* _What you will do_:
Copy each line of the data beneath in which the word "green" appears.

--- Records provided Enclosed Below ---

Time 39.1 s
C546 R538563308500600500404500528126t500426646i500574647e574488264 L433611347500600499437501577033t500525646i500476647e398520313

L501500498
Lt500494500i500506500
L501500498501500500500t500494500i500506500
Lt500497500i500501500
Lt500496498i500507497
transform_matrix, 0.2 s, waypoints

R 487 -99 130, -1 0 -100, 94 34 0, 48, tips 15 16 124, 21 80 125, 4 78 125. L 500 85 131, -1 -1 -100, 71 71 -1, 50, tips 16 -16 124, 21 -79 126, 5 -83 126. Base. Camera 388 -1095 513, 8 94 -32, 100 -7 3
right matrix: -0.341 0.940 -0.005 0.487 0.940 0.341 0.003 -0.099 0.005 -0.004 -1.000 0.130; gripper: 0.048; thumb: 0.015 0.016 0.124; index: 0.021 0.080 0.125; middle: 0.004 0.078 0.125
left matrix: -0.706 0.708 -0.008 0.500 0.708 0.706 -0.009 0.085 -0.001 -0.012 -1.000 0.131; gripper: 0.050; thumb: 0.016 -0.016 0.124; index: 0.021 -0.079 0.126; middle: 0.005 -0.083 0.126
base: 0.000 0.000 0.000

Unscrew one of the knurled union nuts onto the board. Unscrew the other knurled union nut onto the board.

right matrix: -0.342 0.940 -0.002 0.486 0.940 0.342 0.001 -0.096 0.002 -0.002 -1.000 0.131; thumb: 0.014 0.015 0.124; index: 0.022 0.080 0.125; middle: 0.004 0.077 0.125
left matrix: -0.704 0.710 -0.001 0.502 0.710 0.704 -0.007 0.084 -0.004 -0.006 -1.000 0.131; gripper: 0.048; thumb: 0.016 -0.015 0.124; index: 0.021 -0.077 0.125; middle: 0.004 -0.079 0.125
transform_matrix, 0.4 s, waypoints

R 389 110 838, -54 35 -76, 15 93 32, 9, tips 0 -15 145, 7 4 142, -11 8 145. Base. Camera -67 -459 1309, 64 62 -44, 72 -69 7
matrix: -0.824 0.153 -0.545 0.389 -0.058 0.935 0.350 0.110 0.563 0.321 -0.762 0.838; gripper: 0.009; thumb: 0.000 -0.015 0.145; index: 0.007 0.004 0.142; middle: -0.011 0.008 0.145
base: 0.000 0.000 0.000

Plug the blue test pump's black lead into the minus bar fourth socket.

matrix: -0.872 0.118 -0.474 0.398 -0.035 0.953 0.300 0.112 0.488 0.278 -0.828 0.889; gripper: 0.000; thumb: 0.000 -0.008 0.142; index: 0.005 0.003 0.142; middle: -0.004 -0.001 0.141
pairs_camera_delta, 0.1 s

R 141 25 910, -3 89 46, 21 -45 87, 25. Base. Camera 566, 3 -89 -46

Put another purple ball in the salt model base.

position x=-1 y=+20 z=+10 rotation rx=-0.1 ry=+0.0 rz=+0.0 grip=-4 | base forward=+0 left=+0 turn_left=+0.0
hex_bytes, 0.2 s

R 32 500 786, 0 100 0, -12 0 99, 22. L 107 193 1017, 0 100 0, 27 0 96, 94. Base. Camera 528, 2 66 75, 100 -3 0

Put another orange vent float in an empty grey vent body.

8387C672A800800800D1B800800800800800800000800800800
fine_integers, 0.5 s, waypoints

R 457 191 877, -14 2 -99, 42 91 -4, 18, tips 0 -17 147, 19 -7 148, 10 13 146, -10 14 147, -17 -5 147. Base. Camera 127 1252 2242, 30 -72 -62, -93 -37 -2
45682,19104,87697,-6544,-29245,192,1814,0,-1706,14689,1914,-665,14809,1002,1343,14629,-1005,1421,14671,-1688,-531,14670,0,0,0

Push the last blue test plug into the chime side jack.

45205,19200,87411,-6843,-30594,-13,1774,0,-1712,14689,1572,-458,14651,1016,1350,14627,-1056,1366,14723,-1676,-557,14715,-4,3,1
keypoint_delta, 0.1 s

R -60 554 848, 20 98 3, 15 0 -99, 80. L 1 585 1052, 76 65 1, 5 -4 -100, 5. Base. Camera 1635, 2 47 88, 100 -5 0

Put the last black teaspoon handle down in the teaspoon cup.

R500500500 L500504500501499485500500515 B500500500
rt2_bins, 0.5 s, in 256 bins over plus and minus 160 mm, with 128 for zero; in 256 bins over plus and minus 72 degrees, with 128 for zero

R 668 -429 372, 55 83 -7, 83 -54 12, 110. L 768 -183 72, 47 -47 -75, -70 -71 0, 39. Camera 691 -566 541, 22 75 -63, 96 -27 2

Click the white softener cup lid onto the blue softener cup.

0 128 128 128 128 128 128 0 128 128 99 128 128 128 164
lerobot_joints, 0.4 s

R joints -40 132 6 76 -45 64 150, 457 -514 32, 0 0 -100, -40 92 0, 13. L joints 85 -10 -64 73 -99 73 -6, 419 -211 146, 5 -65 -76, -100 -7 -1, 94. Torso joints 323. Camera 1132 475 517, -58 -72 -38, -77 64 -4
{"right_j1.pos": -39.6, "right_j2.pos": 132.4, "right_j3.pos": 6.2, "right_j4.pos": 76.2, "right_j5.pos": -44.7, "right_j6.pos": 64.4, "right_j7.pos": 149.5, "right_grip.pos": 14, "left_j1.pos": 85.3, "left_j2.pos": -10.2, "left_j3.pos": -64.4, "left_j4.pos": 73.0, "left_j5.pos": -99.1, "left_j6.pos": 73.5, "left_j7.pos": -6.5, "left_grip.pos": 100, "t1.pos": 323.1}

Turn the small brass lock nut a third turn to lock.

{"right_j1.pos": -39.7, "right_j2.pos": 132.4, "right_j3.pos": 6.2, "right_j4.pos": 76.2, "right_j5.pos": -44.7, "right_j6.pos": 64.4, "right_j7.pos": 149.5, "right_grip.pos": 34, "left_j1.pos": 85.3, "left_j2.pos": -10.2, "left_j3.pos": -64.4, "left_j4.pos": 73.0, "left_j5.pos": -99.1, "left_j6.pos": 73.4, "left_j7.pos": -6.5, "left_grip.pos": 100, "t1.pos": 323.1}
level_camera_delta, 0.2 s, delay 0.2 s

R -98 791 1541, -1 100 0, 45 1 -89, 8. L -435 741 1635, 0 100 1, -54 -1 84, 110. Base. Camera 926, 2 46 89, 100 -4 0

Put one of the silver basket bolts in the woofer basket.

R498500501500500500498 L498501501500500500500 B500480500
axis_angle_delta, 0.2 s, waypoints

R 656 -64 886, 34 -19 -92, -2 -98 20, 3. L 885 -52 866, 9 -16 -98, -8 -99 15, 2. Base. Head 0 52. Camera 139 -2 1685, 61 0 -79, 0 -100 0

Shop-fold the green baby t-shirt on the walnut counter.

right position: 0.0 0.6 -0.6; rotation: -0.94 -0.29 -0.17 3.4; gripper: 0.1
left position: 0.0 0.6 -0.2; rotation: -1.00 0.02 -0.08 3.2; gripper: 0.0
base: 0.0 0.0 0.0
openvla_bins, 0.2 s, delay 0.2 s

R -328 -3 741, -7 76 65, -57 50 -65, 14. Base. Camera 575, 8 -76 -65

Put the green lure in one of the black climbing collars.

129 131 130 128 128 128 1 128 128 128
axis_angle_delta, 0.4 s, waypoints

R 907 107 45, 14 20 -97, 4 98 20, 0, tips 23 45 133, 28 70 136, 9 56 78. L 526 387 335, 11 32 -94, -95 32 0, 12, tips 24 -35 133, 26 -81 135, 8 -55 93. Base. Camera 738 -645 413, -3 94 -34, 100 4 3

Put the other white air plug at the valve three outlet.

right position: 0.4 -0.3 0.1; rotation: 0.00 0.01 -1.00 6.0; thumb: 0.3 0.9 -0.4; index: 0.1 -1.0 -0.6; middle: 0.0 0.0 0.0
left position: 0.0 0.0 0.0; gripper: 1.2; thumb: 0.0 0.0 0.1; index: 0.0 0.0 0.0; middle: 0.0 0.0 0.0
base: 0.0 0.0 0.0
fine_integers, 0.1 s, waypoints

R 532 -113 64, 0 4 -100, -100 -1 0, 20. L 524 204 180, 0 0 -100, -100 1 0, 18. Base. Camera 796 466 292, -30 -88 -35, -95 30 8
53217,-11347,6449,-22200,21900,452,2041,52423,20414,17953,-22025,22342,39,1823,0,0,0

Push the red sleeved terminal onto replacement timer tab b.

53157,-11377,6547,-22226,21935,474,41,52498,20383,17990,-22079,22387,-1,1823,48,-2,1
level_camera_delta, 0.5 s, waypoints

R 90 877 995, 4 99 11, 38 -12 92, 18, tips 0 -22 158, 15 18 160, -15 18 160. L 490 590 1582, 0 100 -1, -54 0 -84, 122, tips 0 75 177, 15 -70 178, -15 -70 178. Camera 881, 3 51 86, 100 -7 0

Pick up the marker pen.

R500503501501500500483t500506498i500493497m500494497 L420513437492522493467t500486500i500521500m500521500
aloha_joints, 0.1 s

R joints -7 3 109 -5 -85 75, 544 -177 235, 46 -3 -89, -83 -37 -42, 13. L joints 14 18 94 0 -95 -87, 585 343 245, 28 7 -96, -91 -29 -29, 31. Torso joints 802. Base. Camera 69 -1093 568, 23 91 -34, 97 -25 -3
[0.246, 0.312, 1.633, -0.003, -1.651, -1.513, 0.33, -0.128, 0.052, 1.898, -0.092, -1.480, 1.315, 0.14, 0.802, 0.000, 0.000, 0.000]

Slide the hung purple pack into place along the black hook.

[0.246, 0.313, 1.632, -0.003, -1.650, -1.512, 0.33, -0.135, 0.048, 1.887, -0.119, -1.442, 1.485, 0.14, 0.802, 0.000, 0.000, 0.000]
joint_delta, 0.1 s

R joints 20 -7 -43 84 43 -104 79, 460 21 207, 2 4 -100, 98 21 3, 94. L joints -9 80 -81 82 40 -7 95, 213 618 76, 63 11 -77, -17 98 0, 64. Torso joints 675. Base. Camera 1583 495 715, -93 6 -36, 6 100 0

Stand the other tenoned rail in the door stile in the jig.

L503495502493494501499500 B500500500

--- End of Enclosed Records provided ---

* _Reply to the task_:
Shop-fold the green baby t-shirt on the walnut counter.
Put the green lure in one of the black climbing collars.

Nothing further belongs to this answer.